Sentinel-1 image count: 6

dB and linear ratio pattern

Sentinel-1 values are commonly represented in dB.

For ratios, calculate in linear scale first. Then convert the ratio back to dB if the final feature set is dB-based.

In [9]:

def add_sar_ratio_bands(img):
    vv = img.select("VV")
    vh = img.select("VH")

    ten = ee.Image.constant(10)

    vv_lin = ten.pow(vv.divide(10)).rename("VV_LIN")
    vh_lin = ten.pow(vh.divide(10)).rename("VH_LIN")

    ratio_lin = vv_lin.divide(vh_lin).rename("RATIO_LIN")
    ratio_db = ratio_lin.log10().multiply(10).rename("RATIO_DB")

    return img.addBands([vv_lin, vh_lin, ratio_lin, ratio_db])

Weekly Sentinel-1 region summary

This section extracts a small region-week table directly to pandas.

For large date ranges or many regions, use Earth Engine table exports instead of getInfo.

In [10]:

def one_week_s1_summary(date, region_feature):
    d_start = ee.Date(date)
    d_end = d_start.advance(1, "week")

    region_name = ee.String(region_feature.get("name"))
    region_geom = region_feature.geometry()

    weekly = s1.filterDate(d_start, d_end)
    count = weekly.size()

    empty = ee.Image.constant([0, 0, 0]).rename(["VV", "VH", "RATIO_DB"]).updateMask(ee.Image(0))

    composite = ee.Image(
        ee.Algorithms.If(
            count.gt(0),
            add_sar_ratio_bands(weekly.median()).select(["VV", "VH", "RATIO_DB"]),
            empty
        )
    )

    reducer = ee.Reducer.mean().combine(
        reducer2=ee.Reducer.median(),
        sharedInputs=True
    )

    stats = composite.reduceRegion(
        reducer=reducer,
        geometry=region_geom,
        scale=10,
        bestEffort=True
    )

    stats = ee.Dictionary(stats)

    return ee.Feature(None, {
        "region": region_name,
        "week_start": d_start.format("YYYY-MM-dd"),
        "vv_mean_db": ee.Algorithms.If(stats.contains("VV_mean"), stats.get("VV_mean"), None),
        "vv_median_db": ee.Algorithms.If(stats.contains("VV_median"), stats.get("VV_median"), None),
        "vh_mean_db": ee.Algorithms.If(stats.contains("VH_mean"), stats.get("VH_mean"), None),
        "vh_median_db": ee.Algorithms.If(stats.contains("VH_median"), stats.get("VH_median"), None),
        "vv_vh_ratio_mean_db": ee.Algorithms.If(stats.contains("RATIO_DB_mean"), stats.get("RATIO_DB_mean"), None),
        "n_obs": count
    })


if EE_READY:
    region_list = region_fc.toList(region_fc.size())

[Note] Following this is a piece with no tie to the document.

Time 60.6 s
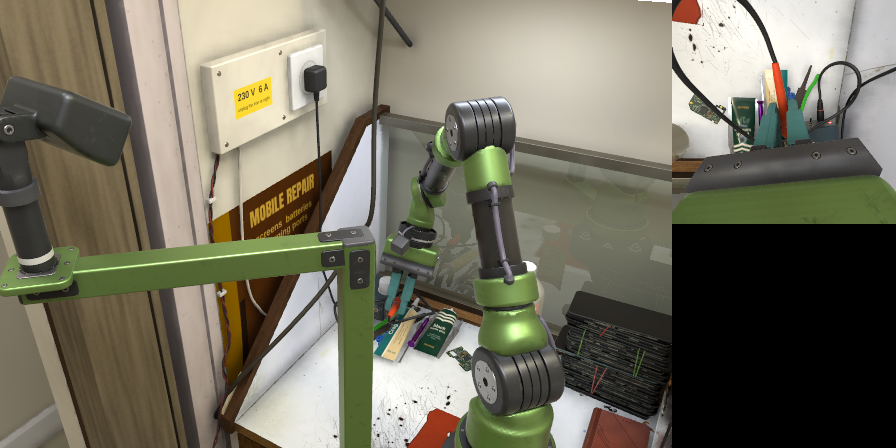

    output_collections = []

    for region_index in range(region_fc.size().getInfo()):
        region_feature = ee.Feature(region_list.get(region_index))

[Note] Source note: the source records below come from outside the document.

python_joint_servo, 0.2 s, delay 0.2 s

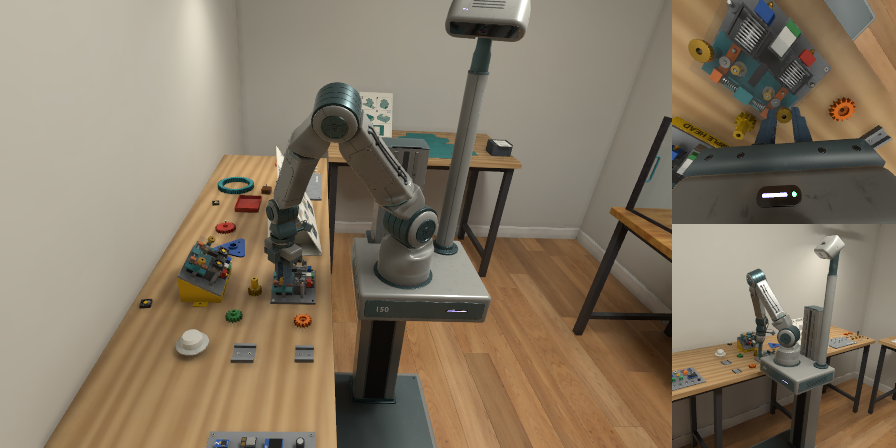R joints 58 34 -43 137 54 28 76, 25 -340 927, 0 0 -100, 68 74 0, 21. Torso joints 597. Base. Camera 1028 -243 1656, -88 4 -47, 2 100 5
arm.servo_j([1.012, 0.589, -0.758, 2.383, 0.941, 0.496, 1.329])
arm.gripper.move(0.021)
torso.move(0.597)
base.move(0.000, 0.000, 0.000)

        region_weekly = ee.FeatureCollection(
            week_starts.map(lambda d: one_week_s1_summary(d, region_feature))
        )

        output_collections.append(region_weekly)

    s1_summary_fc = ee.FeatureCollection(output_collections).flatten()
    s1_rows = [feature["properties"] for feature in s1_summary_fc.getInfo()["features"]]

    df_s1 = pd.DataFrame(s1_rows)
    df_s1["week_start"] = pd.to_datetime(df_s1["week_start"])
    df_s1 = df_s1.sort_values(["region", "week_start"]).reset_index(drop=True)

    s1_path = OUTPUT_DIR / "sample_weekly_sentinel1_features.csv"
    df_s1.to_csv(s1_path, index=False)

    print(s1_path)
    display(df_s1.head())
else:
    df_s1 = pd.DataFrame()
    print("Skipped because Earth Engine is not initialized")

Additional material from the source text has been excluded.